As this process strengthens, China will be able to lean on these countries to do business in Yuan, or perhaps in some resource-demoninated currency.

Okay, so the dollar is done. What comes next? Probably nothing major. I don't think that the Yuan will become the reserve currency, or that we'll move back to the gold standard (although global reserves will be held increasingly in gold). But the U.S. dollar will no longer be the uncontested reserve currency. The world will once again be multipolar, with the U.S. just one of multiple competing forces, and not necessarily the strongest one.

In the long run (10+ years) I expect gold to significantly outperform treasuries.

The weaponization of the dollar has been one of the worse policy decisions in the history of our country. The only reason we've been able to float such insane deficits, and largely skate through innumerable corrupt bailouts or foreign wastes of lives and treasure, is because our debt to GDP ratio doesn't matter. Because the dollar isn't just backed by our own economy, but all the goods in the world that trade in dollars. It's a cushy gig if you can get it, and we've gone and made getting off the USD a national security issue to any country that values its sovereignty.

I see people mock dedollarization. That the process of getting off the USD will be so painful for these countries that they'll never do it. And I can't completely discount that.
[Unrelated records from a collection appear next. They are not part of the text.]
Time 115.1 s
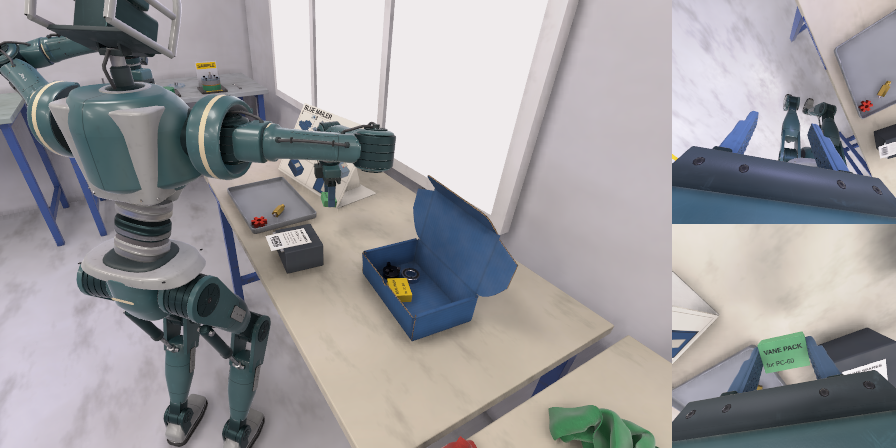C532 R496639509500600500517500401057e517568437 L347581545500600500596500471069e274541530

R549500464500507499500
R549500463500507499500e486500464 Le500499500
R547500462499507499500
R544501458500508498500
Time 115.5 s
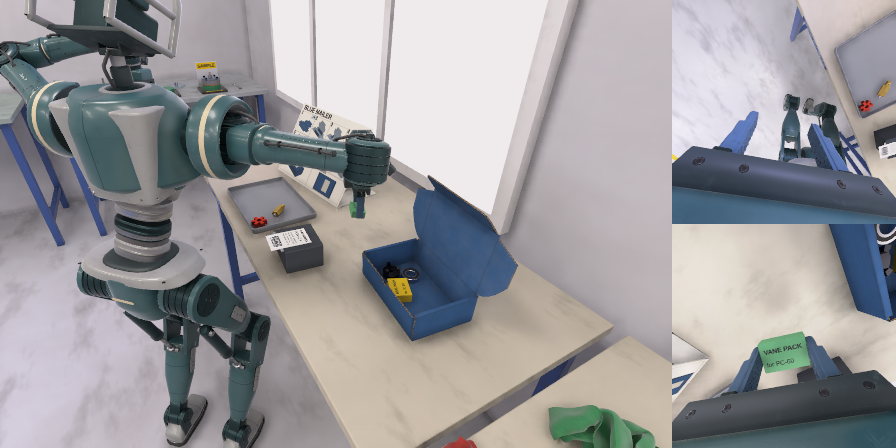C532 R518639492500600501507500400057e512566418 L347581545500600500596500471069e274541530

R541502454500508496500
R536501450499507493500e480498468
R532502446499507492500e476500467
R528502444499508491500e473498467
But it does stink of hubris, and countries may judge (correctly) that the pain of getting off the dollar is less than the pain of staying on it.
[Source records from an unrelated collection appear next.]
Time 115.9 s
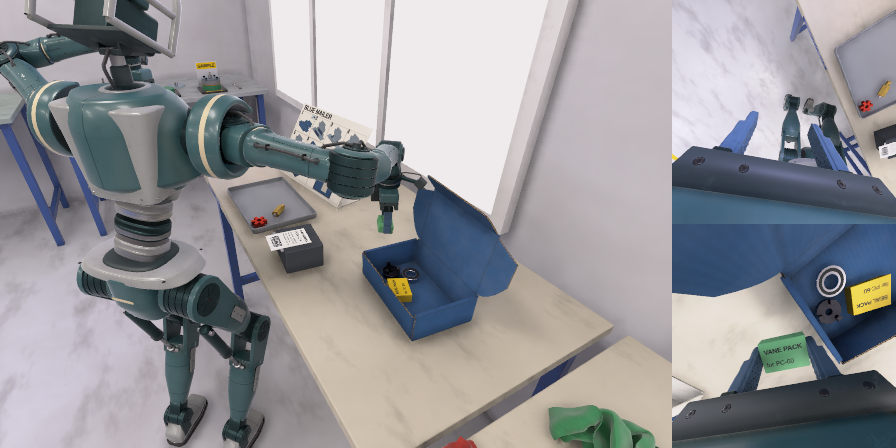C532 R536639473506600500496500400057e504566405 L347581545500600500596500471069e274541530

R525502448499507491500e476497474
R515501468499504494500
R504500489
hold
My main issue is that I agree with all this, but I've been crying "wolf" a long with Ron Paul for more than a quarter century now.

Our deficits and foreign policy have seemed like intractable problems to me for so long I don't understand how we're still going, that anyone can justify buying T-bills with our attitude towards spending.
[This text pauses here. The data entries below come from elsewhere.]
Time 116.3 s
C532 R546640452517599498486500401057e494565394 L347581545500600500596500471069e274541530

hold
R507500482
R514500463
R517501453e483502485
It just feels all made up. At least until the military industrial complex falls a couple more notches.

You say that weaponization of the dollar was bad policy, but then you give examples of a long list of bad policy decisions the US government would not have been able to pursue if it couldn't borrow infinite dollars.

To me it sounds like the Western governments would in general be better managed if they faced some budgetary constraints.

I sincerely hope so.

Alternately, it could result in no more Western governments. During Rome's constant decline and mismanagement, hardly anybody in any position of power ever went "Woah woah woah, we have straight up squandered our resources! This can't go on forever! We gotta get on the right track!" Of the few who tried, many were put to the sword when the dependents of the state revolted at austerity. Of the few who survived that bottleneck, their meager accomplishments were often squandered and set even further back by their unworthy successors. And eventually, at the end of it all, the empire entirely dissolved, overrun by foreign tribes with foreign customs, and a cult worshipping what arguably killed the empire was left in it's place.

I think it's far more likely there is no Unites States of America, replaced by a confederation of racialized kingdoms (none of which are white), loosely paying lip service to an institutionalized cult of woke dedicated to constant polemics about the sins of whiteness, and good riddance to them all.

The weaponization of the dollar has been one of the worse policy decisions in the history of our country.

There's a joke to be made here about which historically terrible policy will be bumped out of the top 5/10/15/25, but there's too many to make it work well.

I see people mock dedollarization. That the process of getting off the USD will be so painful for these countries that they'll never do it. And I can't completely discount that. But it does stink of hubris, and countries may judge (correctly) that the pain of getting off the dollar is less than the pain of staying on it.

Part of the issue that leads to the mockery is framing it as 'getting off the dollar' in the first place. It treats the dollar as a mechanical instrument issue which will be resolved if your substitute the medium with something else, as opposed to a financial system issue which doesn't actually need a dollar currency to be exchanged to still work.